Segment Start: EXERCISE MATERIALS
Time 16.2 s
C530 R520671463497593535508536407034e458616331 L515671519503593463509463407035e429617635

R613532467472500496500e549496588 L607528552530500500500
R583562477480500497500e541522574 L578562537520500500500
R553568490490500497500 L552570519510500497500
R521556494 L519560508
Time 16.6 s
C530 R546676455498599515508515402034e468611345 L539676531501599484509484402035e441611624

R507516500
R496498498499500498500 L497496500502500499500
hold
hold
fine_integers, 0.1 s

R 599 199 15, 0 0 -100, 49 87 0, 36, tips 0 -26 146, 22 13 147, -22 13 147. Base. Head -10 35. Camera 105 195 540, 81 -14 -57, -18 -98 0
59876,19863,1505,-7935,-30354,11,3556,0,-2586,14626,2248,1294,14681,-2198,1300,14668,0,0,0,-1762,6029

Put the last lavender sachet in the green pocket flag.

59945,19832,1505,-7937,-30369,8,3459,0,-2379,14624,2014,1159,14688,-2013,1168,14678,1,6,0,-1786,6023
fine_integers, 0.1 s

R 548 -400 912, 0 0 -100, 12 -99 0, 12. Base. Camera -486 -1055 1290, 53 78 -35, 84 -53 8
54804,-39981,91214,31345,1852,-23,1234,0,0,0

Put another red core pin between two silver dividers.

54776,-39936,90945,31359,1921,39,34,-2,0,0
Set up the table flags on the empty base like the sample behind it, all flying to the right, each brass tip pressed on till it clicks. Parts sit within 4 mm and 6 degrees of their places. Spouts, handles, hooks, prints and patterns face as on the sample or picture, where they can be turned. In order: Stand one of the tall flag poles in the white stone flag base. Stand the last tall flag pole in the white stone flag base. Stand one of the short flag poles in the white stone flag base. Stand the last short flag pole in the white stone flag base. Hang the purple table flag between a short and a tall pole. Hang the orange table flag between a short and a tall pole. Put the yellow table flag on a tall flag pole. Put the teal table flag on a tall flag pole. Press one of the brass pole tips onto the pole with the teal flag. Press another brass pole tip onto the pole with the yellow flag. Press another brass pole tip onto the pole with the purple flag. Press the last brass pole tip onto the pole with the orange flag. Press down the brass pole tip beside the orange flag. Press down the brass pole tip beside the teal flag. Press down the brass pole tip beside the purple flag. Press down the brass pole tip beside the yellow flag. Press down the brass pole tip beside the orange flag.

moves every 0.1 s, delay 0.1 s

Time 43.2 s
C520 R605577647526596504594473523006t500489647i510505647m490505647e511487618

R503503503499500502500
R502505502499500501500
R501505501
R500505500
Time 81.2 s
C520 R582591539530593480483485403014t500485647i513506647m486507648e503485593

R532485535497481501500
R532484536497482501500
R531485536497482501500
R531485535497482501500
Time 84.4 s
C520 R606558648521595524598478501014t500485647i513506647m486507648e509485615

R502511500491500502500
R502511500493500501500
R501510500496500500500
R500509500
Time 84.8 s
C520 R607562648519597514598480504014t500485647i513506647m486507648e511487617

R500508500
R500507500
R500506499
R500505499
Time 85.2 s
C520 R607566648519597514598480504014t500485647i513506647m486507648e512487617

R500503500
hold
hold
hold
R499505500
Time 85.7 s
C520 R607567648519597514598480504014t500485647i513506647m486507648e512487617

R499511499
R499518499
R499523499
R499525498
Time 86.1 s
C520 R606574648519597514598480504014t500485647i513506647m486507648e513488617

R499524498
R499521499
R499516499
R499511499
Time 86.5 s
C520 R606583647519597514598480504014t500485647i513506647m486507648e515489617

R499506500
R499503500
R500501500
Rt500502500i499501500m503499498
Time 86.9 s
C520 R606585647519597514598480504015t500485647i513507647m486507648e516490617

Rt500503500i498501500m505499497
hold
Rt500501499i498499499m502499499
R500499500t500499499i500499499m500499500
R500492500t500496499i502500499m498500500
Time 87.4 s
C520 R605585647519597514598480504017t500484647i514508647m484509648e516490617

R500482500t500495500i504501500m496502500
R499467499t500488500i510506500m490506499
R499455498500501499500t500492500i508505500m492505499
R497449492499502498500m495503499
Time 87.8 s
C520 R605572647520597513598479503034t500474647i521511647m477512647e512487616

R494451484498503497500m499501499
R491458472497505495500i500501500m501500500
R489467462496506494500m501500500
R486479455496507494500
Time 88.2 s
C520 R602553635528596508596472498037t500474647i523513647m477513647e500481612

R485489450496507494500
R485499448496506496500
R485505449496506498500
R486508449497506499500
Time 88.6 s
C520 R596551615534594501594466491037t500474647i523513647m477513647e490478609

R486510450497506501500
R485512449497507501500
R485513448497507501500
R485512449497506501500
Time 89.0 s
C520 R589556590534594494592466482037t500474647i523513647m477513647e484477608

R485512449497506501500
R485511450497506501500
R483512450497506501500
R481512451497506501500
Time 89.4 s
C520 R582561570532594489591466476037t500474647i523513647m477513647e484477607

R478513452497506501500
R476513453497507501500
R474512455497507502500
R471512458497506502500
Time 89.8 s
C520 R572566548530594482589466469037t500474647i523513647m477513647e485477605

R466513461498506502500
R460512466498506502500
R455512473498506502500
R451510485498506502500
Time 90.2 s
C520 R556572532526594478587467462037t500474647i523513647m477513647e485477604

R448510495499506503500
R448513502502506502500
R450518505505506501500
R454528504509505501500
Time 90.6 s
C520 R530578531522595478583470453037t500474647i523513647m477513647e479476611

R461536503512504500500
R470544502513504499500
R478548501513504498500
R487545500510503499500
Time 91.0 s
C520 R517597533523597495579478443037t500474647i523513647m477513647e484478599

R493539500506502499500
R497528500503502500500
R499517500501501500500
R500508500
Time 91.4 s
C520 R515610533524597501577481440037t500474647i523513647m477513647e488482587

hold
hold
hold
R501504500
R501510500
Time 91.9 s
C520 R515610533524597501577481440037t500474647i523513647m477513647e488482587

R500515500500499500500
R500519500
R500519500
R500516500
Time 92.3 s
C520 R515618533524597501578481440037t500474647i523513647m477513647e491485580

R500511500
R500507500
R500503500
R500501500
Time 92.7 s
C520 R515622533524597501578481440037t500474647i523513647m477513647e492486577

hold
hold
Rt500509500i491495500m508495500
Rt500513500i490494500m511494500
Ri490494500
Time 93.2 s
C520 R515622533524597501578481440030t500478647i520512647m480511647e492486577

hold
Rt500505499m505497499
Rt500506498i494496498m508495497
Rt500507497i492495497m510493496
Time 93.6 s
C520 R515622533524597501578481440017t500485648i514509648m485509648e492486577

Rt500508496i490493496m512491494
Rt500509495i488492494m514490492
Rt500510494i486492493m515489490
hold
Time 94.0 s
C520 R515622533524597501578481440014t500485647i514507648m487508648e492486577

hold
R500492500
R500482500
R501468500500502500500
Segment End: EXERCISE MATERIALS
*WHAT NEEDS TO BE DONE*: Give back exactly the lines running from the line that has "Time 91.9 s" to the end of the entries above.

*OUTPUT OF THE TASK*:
Time 91.9 s
C520 R515610533524597501577481440037t500474647i523513647m477513647e488482587

R500515500500499500500
R500519500
R500519500
R500516500
Time 92.3 s
C520 R515618533524597501578481440037t500474647i523513647m477513647e491485580

R500511500
R500507500
R500503500
R500501500
Time 92.7 s
C520 R515622533524597501578481440037t500474647i523513647m477513647e492486577

hold
hold
Rt500509500i491495500m508495500
Rt500513500i490494500m511494500
Ri490494500
Time 93.2 s
C520 R515622533524597501578481440030t500478647i520512647m480511647e492486577

hold
Rt500505499m505497499
Rt500506498i494496498m508495497
Rt500507497i492495497m510493496
Time 93.6 s
C520 R515622533524597501578481440017t500485648i514509648m485509648e492486577

Rt500508496i490493496m512491494
Rt500509495i488492494m514490492
Rt500510494i486492493m515489490
hold
Time 94.0 s
C520 R515622533524597501578481440014t500485647i514507648m487508648e492486577

hold
R500492500
R500482500
R501468500500502500500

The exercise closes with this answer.